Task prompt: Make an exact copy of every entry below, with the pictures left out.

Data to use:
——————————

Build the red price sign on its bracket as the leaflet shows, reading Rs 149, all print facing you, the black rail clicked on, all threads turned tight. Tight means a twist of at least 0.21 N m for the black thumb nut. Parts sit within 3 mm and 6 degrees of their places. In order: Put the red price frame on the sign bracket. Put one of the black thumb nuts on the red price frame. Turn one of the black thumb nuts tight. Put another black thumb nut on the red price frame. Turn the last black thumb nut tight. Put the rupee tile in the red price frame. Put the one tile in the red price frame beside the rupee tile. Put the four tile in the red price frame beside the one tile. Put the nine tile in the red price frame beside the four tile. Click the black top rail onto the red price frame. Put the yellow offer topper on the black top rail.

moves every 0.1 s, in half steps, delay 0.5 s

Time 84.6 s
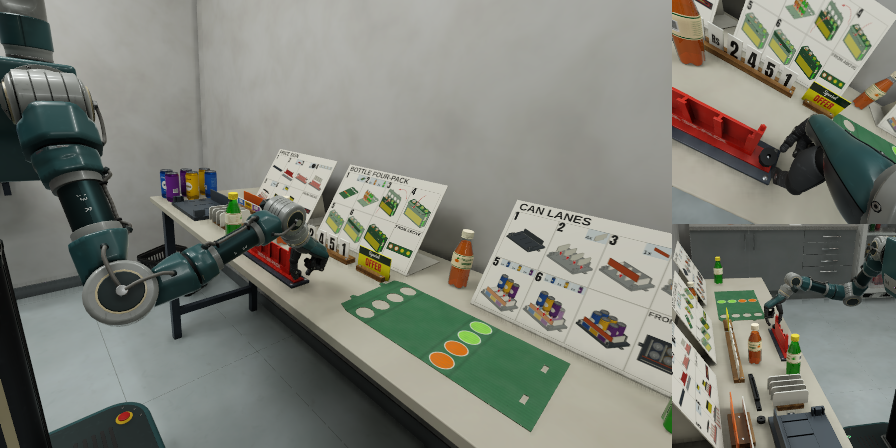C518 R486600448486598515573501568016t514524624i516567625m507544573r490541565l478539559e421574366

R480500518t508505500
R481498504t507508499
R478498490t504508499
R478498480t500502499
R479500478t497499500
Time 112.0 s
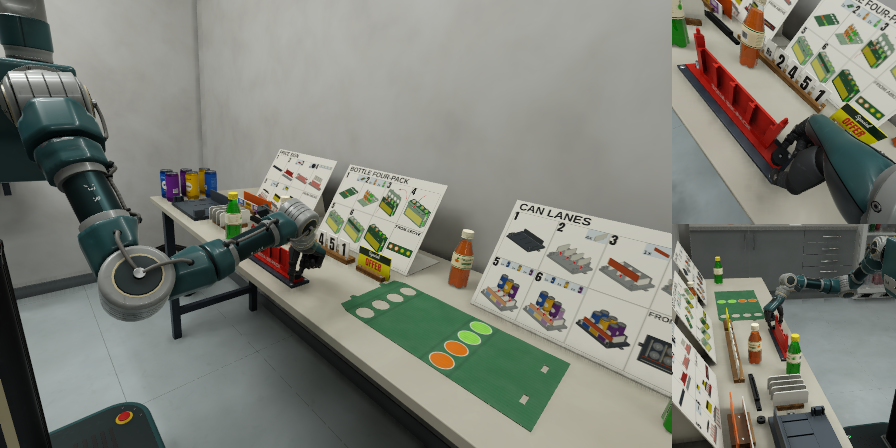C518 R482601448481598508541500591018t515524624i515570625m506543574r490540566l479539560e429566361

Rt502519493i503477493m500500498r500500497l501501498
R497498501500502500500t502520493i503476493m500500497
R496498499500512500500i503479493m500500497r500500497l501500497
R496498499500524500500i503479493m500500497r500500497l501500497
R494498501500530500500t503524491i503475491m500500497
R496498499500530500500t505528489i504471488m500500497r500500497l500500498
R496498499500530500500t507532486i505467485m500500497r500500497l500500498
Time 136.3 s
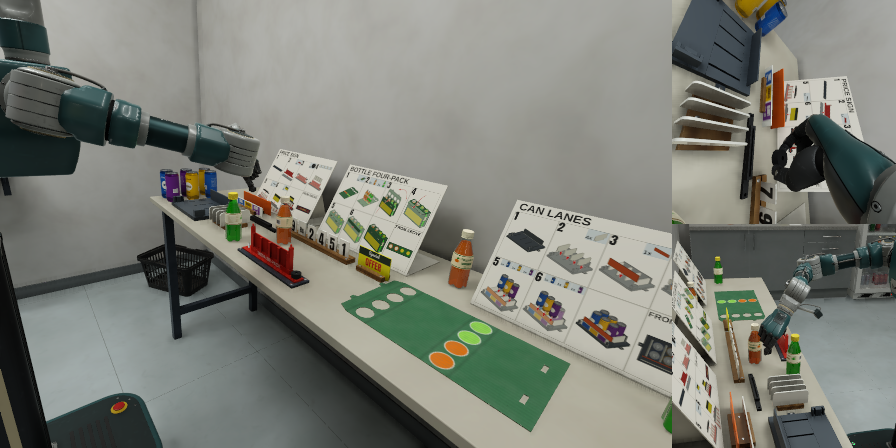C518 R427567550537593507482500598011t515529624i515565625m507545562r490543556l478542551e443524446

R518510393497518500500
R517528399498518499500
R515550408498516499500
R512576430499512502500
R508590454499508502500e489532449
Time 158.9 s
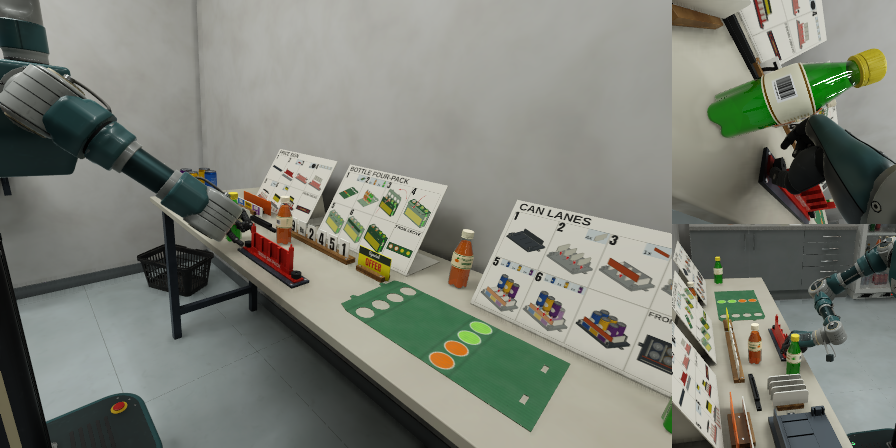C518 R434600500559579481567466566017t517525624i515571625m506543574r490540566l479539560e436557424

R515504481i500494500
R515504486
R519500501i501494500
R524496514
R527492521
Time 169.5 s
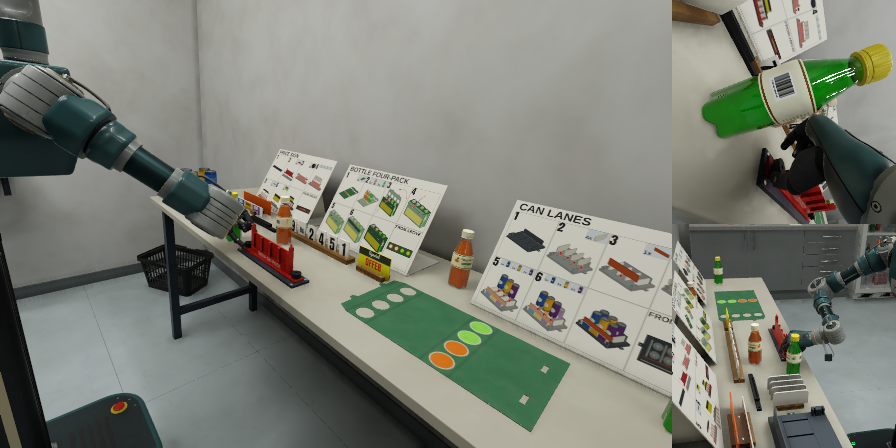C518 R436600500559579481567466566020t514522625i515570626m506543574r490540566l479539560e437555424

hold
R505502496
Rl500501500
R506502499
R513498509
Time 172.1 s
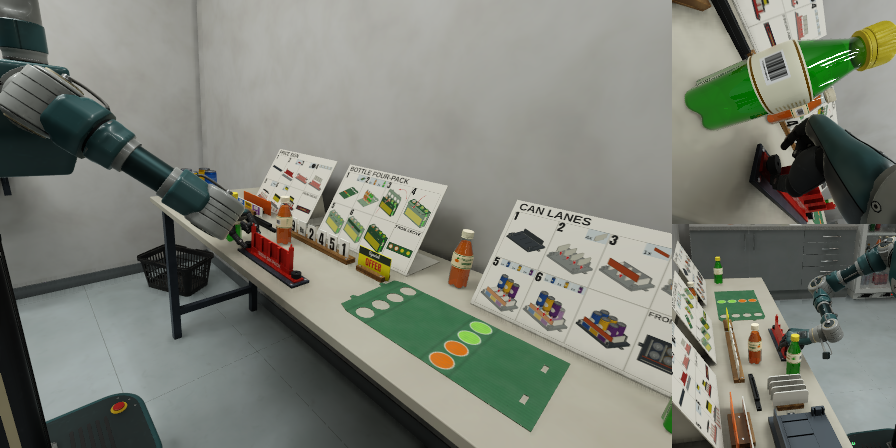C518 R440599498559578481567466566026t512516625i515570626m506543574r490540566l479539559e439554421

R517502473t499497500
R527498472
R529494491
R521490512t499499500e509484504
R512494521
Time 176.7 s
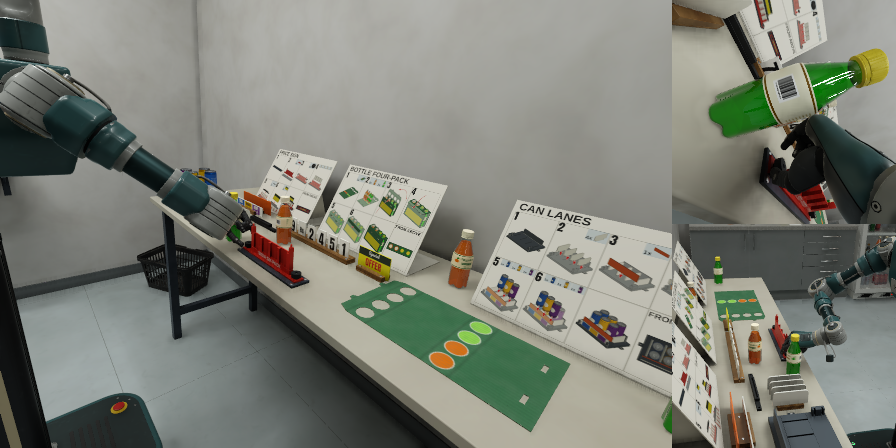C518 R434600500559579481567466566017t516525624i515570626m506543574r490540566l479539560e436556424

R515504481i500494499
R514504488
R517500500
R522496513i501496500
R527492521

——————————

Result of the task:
Build the red price sign on its bracket as the leaflet shows, reading Rs 149, all print facing you, the black rail clicked on, all threads turned tight. Tight means a twist of at least 0.21 N m for the black thumb nut. Parts sit within 3 mm and 6 degrees of their places. In order: Put the red price frame on the sign bracket. Put one of the black thumb nuts on the red price frame. Turn one of the black thumb nuts tight. Put another black thumb nut on the red price frame. Turn the last black thumb nut tight. Put the rupee tile in the red price frame. Put the one tile in the red price frame beside the rupee tile. Put the four tile in the red price frame beside the one tile. Put the nine tile in the red price frame beside the four tile. Click the black top rail onto the red price frame. Put the yellow offer topper on the black top rail.

moves every 0.1 s, in half steps, delay 0.5 s

Time 84.6 s
C518 R486600448486598515573501568016t514524624i516567625m507544573r490541565l478539559e421574366

R480500518t508505500
R481498504t507508499
R478498490t504508499
R478498480t500502499
R479500478t497499500
Time 112.0 s
C518 R482601448481598508541500591018t515524624i515570625m506543574r490540566l479539560e429566361

Rt502519493i503477493m500500498r500500497l501501498
R497498501500502500500t502520493i503476493m500500497
R496498499500512500500i503479493m500500497r500500497l501500497
R496498499500524500500i503479493m500500497r500500497l501500497
R494498501500530500500t503524491i503475491m500500497
R496498499500530500500t505528489i504471488m500500497r500500497l500500498
R496498499500530500500t507532486i505467485m500500497r500500497l500500498
Time 136.3 s
C518 R427567550537593507482500598011t515529624i515565625m507545562r490543556l478542551e443524446

R518510393497518500500
R517528399498518499500
R515550408498516499500
R512576430499512502500
R508590454499508502500e489532449
Time 158.9 s
C518 R434600500559579481567466566017t517525624i515571625m506543574r490540566l479539560e436557424

R515504481i500494500
R515504486
R519500501i501494500
R524496514
R527492521
Time 169.5 s
C518 R436600500559579481567466566020t514522625i515570626m506543574r490540566l479539560e437555424

hold
R505502496
Rl500501500
R506502499
R513498509
Time 172.1 s
C518 R440599498559578481567466566026t512516625i515570626m506543574r490540566l479539559e439554421

R517502473t499497500
R527498472
R529494491
R521490512t499499500e509484504
R512494521
Time 176.7 s
C518 R434600500559579481567466566017t516525624i515570626m506543574r490540566l479539560e436556424

R515504481i500494499
R514504488
R517500500
R522496513i501496500
R527492521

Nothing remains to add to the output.